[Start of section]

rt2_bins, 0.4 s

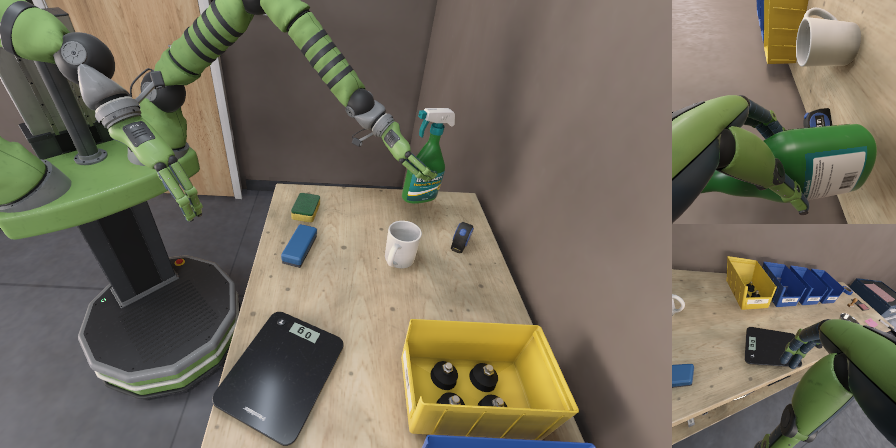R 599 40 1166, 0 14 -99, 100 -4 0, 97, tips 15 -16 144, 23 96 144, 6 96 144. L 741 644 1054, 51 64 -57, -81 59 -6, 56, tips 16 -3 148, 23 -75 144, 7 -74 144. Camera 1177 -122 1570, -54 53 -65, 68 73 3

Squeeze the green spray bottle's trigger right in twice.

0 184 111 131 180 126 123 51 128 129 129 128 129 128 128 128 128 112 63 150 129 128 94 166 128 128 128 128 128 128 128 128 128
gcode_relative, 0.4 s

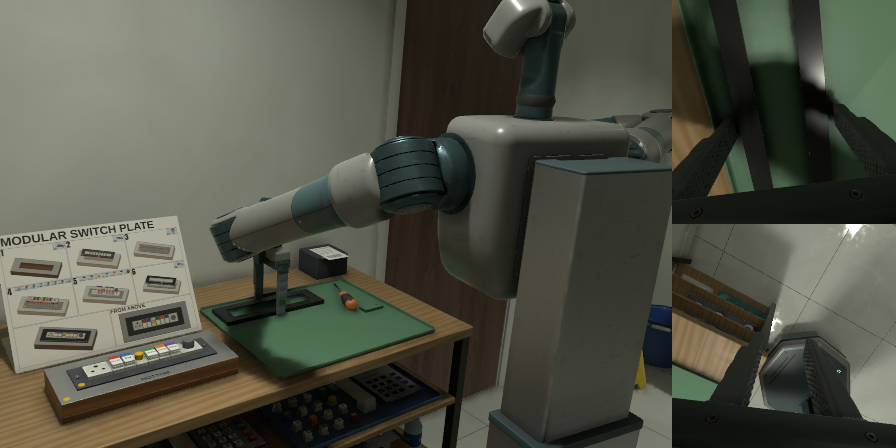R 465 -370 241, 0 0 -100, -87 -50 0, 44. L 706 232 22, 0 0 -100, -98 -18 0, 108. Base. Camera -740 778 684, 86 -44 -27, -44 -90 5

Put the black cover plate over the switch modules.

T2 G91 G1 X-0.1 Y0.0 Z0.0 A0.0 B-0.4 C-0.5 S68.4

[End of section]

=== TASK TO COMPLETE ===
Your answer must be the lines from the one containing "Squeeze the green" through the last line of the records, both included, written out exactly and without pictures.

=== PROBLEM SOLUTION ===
Squeeze the green spray bottle's trigger right in twice.

0 184 111 131 180 126 123 51 128 129 129 128 129 128 128 128 128 112 63 150 129 128 94 166 128 128 128 128 128 128 128 128 128
gcode_relative, 0.4 s

R 465 -370 241, 0 0 -100, -87 -50 0, 44. L 706 232 22, 0 0 -100, -98 -18 0, 108. Base. Camera -740 778 684, 86 -44 -27, -44 -90 5

Put the black cover plate over the switch modules.

T2 G91 G1 X-0.1 Y0.0 Z0.0 A0.0 B-0.4 C-0.5 S68.4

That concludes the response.